CBD et allergie au pollen : un risque d’allergie croisée
Autre risque à prendre en compte : la survenue d’une allergie au produit au CBD utilisé pour soulager une allergie au pollen. Un comble, mais surtout un problème avéré, car environ 80% des personnes allergiques au cannabis ou à l’un de ses composants sont également hypersensibles aux pollens, notamment de bouleau !

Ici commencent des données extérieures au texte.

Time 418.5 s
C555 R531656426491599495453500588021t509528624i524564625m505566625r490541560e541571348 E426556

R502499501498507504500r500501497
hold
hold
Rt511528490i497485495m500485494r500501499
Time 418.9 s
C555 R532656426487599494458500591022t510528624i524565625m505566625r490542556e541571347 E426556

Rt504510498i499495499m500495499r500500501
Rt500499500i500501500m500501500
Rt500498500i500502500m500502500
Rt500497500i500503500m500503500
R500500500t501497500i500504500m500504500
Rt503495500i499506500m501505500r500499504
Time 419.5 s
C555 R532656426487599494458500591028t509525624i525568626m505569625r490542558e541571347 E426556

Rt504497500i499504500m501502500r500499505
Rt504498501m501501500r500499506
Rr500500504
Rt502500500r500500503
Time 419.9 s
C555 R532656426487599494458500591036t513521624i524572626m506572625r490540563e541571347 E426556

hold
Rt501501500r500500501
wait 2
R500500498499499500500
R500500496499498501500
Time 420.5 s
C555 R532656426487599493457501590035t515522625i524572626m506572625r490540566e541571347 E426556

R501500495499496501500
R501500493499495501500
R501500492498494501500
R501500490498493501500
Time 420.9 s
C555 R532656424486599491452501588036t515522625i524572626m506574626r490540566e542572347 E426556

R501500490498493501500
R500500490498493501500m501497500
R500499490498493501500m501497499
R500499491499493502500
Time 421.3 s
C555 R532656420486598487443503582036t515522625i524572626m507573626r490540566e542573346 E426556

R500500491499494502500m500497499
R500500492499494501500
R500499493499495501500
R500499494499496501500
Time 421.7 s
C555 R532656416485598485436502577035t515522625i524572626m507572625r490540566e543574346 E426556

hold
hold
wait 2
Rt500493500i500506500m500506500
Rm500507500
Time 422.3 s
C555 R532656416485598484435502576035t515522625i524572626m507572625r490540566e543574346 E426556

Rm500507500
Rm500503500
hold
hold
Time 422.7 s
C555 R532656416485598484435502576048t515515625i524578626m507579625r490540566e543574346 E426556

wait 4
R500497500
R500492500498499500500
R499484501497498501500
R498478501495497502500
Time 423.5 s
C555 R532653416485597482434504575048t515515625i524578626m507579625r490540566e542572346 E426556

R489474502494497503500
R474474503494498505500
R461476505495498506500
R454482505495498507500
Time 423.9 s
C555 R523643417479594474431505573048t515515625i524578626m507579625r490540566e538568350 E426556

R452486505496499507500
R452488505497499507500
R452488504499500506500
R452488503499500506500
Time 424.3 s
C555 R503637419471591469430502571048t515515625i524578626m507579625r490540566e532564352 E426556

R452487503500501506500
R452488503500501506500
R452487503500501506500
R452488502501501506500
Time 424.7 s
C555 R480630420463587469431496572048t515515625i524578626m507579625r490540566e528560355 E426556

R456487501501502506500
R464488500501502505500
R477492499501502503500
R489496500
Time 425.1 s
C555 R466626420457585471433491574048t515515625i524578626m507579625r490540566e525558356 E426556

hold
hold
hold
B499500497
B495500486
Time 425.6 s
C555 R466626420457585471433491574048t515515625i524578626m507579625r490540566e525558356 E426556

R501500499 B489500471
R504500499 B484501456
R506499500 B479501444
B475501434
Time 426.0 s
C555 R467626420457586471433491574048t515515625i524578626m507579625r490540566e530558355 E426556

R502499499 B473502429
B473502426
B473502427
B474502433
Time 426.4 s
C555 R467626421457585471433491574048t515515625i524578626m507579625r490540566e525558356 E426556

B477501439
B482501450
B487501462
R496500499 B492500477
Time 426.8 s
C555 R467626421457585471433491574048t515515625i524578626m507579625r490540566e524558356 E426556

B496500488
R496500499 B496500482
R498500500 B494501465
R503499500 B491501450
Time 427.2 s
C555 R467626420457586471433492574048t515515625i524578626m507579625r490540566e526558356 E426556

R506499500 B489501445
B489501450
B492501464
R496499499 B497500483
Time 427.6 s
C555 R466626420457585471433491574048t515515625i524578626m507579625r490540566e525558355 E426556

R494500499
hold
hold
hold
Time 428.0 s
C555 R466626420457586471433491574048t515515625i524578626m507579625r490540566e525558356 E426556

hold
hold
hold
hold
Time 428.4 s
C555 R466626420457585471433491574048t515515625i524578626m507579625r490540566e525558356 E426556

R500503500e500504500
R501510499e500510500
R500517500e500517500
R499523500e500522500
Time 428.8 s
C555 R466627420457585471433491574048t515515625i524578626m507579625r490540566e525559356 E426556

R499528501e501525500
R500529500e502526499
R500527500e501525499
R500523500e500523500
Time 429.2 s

Il s’agit généralement alors d’une allergie croisée à un allergène extrêmement répandu dans le monde des végétaux, dans les racines, graines, fruits, pollens et feuilles : les protéines de transfert de lipides. Une allergie fréquente, dont les manifestations peuvent concerner les voies respiratoires, digestives et cutanées, avec un risque de symptômes graves. Aussi, soyez particulièrement vigilants et ne prenez pas de CBD pour tenter de soulager une allergie au pollen, surtout si vous souffrez aussi d’une allergie au latex ou à certains aliments.
Comment faire passer l’allergie au pollen ?
En conclusion, le CBD n’est donc pas un produit miracle qui permet de faire passer l’allergie au pollen. Ce n’est d’ailleurs pas un produit miracle pour guérir de nombreuses maladies tout court, mais une molécule bien-être utile, en l’absence de problèmes de santé, pour maintenir une forme optimale et se relaxer, sauf lorsqu’il s’agit de CBD thérapeutique, à dose thérapeutique, prescrit par un médecin pour un usage bien précis.
Dans le cas de l’allergie au pollen, le seul moyen de stopper pour de bon les manifestations dérangeantes, qui flambent généralement au printemps, consiste à effectuer des séances de désensibilisation chez un allergologue, lorsque c’est possible, notamment sans asthme sévère et mal contrôlé. Un processus long mais qui permet, à la clé, en cas de succès, de gagner nettement en qualité de vie au bout de quelques mois, et pour longtemps.
La désensibilisation ou immunothérapie allergénique consiste à administrer, pendant plusieurs années, des extraits d’allergènes par injection sous-cutanée sous contrôle médical ou par prise sublinguale ou orale, à doses progressives, de façon à « éduquer » le système immunitaire pour qu’il ne les reconnaisse plus comme des ennemis, et devienne tolérant à leur égard. Le bilan allergologique détermine la méthode adaptée.